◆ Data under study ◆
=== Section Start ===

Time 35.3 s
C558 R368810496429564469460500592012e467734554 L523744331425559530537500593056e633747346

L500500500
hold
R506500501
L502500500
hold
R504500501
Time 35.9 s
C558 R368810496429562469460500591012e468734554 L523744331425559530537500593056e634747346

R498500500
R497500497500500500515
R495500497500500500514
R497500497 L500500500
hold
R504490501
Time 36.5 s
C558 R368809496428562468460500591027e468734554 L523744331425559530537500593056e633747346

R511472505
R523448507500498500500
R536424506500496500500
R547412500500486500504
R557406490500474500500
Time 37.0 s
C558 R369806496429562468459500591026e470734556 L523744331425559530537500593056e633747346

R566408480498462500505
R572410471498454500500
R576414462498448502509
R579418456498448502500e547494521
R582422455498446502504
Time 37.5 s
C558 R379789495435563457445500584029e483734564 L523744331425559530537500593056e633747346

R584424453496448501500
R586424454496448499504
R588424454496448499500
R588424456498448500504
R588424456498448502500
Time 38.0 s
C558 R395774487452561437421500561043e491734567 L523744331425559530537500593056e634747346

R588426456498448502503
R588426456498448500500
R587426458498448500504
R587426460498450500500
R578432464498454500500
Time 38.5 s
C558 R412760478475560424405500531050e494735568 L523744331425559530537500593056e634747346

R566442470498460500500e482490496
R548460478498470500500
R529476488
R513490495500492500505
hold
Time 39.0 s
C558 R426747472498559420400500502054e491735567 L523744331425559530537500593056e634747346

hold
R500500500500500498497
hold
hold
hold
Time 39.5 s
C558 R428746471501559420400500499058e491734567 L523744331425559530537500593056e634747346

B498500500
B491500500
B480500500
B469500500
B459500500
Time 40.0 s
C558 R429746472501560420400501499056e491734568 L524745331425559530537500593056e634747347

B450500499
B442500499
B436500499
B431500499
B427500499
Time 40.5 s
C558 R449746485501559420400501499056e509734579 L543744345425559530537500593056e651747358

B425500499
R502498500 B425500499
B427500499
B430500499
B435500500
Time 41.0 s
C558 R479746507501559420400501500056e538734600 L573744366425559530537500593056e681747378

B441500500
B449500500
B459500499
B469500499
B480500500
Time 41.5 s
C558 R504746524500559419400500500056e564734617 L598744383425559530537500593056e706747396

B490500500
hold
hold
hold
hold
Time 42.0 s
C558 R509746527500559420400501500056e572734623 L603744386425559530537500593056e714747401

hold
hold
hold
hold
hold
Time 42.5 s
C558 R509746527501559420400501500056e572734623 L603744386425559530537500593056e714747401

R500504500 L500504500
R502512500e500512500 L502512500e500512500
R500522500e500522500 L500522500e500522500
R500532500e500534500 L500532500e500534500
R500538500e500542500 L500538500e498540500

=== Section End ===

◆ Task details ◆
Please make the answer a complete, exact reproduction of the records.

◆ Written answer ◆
Time 35.3 s
C558 R368810496429564469460500592012e467734554 L523744331425559530537500593056e633747346

L500500500
hold
R506500501
L502500500
hold
R504500501
Time 35.9 s
C558 R368810496429562469460500591012e468734554 L523744331425559530537500593056e634747346

R498500500
R497500497500500500515
R495500497500500500514
R497500497 L500500500
hold
R504490501
Time 36.5 s
C558 R368809496428562468460500591027e468734554 L523744331425559530537500593056e633747346

R511472505
R523448507500498500500
R536424506500496500500
R547412500500486500504
R557406490500474500500
Time 37.0 s
C558 R369806496429562468459500591026e470734556 L523744331425559530537500593056e633747346

R566408480498462500505
R572410471498454500500
R576414462498448502509
R579418456498448502500e547494521
R582422455498446502504
Time 37.5 s
C558 R379789495435563457445500584029e483734564 L523744331425559530537500593056e633747346

R584424453496448501500
R586424454496448499504
R588424454496448499500
R588424456498448500504
R588424456498448502500
Time 38.0 s
C558 R395774487452561437421500561043e491734567 L523744331425559530537500593056e634747346

R588426456498448502503
R588426456498448500500
R587426458498448500504
R587426460498450500500
R578432464498454500500
Time 38.5 s
C558 R412760478475560424405500531050e494735568 L523744331425559530537500593056e634747346

R566442470498460500500e482490496
R548460478498470500500
R529476488
R513490495500492500505
hold
Time 39.0 s
C558 R426747472498559420400500502054e491735567 L523744331425559530537500593056e634747346

hold
R500500500500500498497
hold
hold
hold
Time 39.5 s
C558 R428746471501559420400500499058e491734567 L523744331425559530537500593056e634747346

B498500500
B491500500
B480500500
B469500500
B459500500
Time 40.0 s
C558 R429746472501560420400501499056e491734568 L524745331425559530537500593056e634747347

B450500499
B442500499
B436500499
B431500499
B427500499
Time 40.5 s
C558 R449746485501559420400501499056e509734579 L543744345425559530537500593056e651747358

B425500499
R502498500 B425500499
B427500499
B430500499
B435500500
Time 41.0 s
C558 R479746507501559420400501500056e538734600 L573744366425559530537500593056e681747378

B441500500
B449500500
B459500499
B469500499
B480500500
Time 41.5 s
C558 R504746524500559419400500500056e564734617 L598744383425559530537500593056e706747396

B490500500
hold
hold
hold
hold
Time 42.0 s
C558 R509746527500559420400501500056e572734623 L603744386425559530537500593056e714747401

hold
hold
hold
hold
hold
Time 42.5 s
C558 R509746527501559420400501500056e572734623 L603744386425559530537500593056e714747401

R500504500 L500504500
R502512500e500512500 L502512500e500512500
R500522500e500522500 L500522500e500522500
R500532500e500534500 L500532500e500534500
R500538500e500542500 L500538500e498540500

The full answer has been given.